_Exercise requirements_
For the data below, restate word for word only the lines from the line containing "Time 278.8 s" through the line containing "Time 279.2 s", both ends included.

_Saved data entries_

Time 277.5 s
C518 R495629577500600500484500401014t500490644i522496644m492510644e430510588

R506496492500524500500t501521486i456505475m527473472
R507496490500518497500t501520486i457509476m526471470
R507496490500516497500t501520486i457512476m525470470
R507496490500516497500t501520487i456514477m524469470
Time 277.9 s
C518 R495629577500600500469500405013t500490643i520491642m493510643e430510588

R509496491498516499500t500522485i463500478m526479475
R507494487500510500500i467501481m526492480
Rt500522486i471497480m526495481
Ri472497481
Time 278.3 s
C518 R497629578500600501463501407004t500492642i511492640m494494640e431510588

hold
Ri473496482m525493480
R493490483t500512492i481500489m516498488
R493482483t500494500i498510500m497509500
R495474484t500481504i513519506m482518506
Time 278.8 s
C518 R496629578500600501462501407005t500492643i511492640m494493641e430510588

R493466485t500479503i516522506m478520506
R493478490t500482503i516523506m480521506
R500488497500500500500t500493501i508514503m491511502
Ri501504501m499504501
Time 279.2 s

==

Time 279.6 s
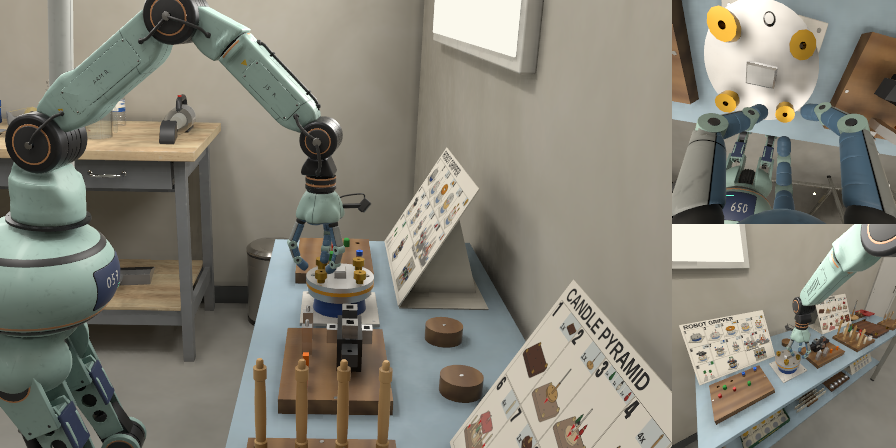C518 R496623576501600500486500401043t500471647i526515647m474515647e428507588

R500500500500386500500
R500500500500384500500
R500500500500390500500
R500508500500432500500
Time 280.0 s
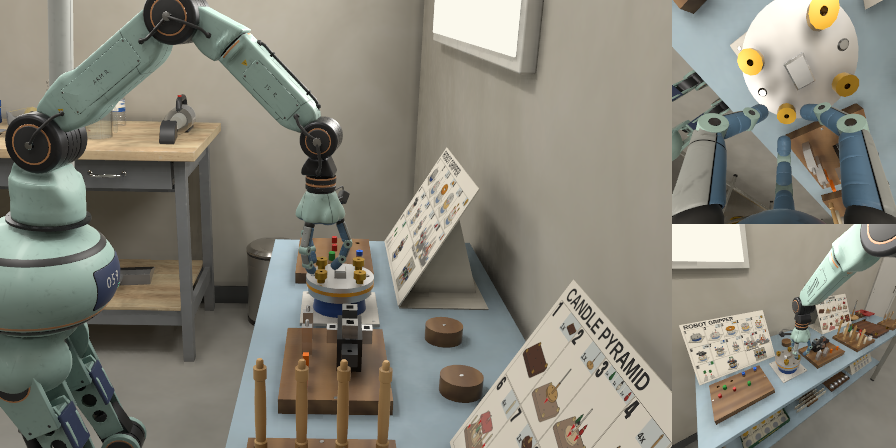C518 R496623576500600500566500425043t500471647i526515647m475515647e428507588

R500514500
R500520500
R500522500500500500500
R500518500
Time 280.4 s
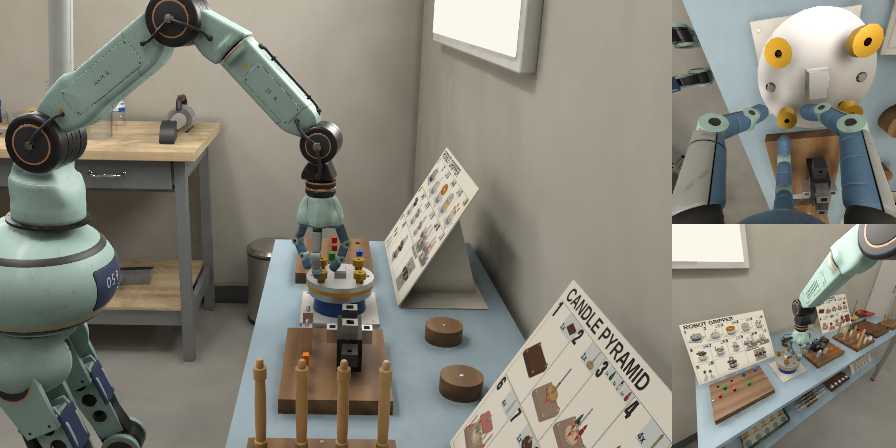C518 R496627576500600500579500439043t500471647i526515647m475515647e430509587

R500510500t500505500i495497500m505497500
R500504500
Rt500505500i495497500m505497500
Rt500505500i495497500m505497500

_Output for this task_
Time 278.8 s
C518 R496629578500600501462501407005t500492643i511492640m494493641e430510588

R493466485t500479503i516522506m478520506
R493478490t500482503i516523506m480521506
R500488497500500500500t500493501i508514503m491511502
Ri501504501m499504501
Time 279.2 s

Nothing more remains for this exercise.